Genetic Typing is a powerful forensic tool used for investigating criminal and paternity cases. Current methods for DNA profiling reduces sample consumption, multiple manipulation procedures, reduce the processing time, and also amplifies 16 different loci through multiplexing. DNA Typing increases the power of discrimination in the identification of profiles. Current methods are Polymerase Chain Reaction and Short Tandem Repeats (STR) Typing. Short Tandem Repeats have smaller product sizes, and the polymorphic nature of STRs makes them amenable to automation. Some of the samples are not amenable to STR typing due to low concentration of DNA samples or degradation. In order to overcome this issue, human mitochondrial DNA can be sequenced. Mitochondrial genome sequencing service is high, and only a few labs offer this service. The power of discrimination is very low in Mitochondrial DNA Typing.
One of the promising classes of genetic markers to type degraded or complex DNA samples containing a low level of DNA is Single Nucleotide Polymorphism (SNP). SNPs are base substitutions, insertions, or deletions that occur at a single position within the human genome. SNPs are abundant and occur every 100-300 base pairs along the DNA strand. The smaller product size is suitable for degraded DNA samples and can provide specific Identity about age, lineage, Identity, ancestry, and phenotype.
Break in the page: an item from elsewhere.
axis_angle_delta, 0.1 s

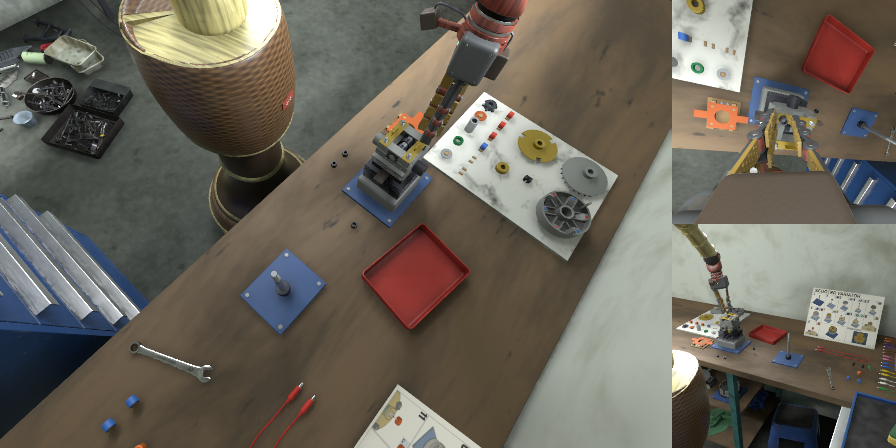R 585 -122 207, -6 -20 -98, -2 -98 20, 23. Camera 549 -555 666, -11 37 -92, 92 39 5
SNPs are not represented in the CODIS database, whereas STR loci are very well established. SNP significantly reduces the cost and enhances abilities to resolves samples containing more than one contributor. SNP does not replace STR typing, but it will be an additional tool in DNA Typing. There are several applications for SNP- Hybridization based method and Enzyme based method. SNP genotyping is commercially available in the SNapshot multiplex system. The reaction tube observes 10 SNPs at specific sites along with the DNA in the Snapshot multiplex system. The Snapshot multiplex system is a primer-based extension assay consists of a dideoxynucleotide (ddNTP) single-base extension of an unlabeled nuclear primer. Each primer binds to a complementary strand upstream of an SNP nucleotide, and DNA polymerase extends primer by one fluorescently labeled ddNTP to SNP nucleotide. Since ddNTP is missing the 3’OH end, no more dNTP can be added. The incorporated nucleotides can be detected using electrophoresis in ABI Genetic Analyzer and allow SNP alleles to be determined using Genemapper software.
Novel SNPs can be detected using the LI-COR infrared DNA analyzer in human mitochondrial DNA and also in inbred strains. In one of the research studies two segments in the coding region of mitochondrial DNA (NADH dehydrogenase subunit 2 gene) and also hypervariable region were selected. These regions were sequenced, after amplication using forward primers and LI-COR’s IRDye™ labeled dideoxynucleotides. No unique SNPs seen in the hypervariable region. Two SNPs were seen in dehydrogenase gene and appeared to be of Asian
descent. In the other study researches used Smits et al. used enzymatic cleavage of heteroduplexes using the endonuclease
CEL I for SNP discovery. DNA was isolated from cell samples andwere subjected to PCR. The heteroduplexes cleaved with the endonuclease CEL I at the mismatched sites.
The purified products were separated and sequenced on the 4300 DNA Genetic Analyzer.
DNA is extracted from both questioned and reference samples and placed in tubes or 96-well plates for screening. During amplification, primers are labeled with a specific IRDye. After amplification, the heteroduplexes are cut at the mismatch sites by CEL I. (c) The cut strands are separated by electrophoresis in a genetic analyzer. SNPs in one fluorescence channel (IRDye 700) are confirmed by the presence of the opposite strand in the same lane in the other fluorescence channel (IRDye 800). Empty lanes indicate no genetic variation or SNPs present in the sample. SNP discovery using endonuclease CEL I.
There are four different categories of SNP that benefit the forensic community
Identity testing- This test identifies an individual based on evidentiary testing and mixtures and degraded DNA samples.
Ancestry Informative SNPs- These SNPs give a high probability of an individual’s ancestry being from one part of the world or derived from two or more areas of the world.
Phenotypic Informative SNPs- Phenotypic SNPs provide a high probability of predicting phenotype.
Lineage Informative SNPs- Lineage informative SNPs identify relatives with high probabilities than simple biallelic SNPs.
The purpose of this section provides an overview of Single Nucleotide polymorphism and the use in the Forensic community.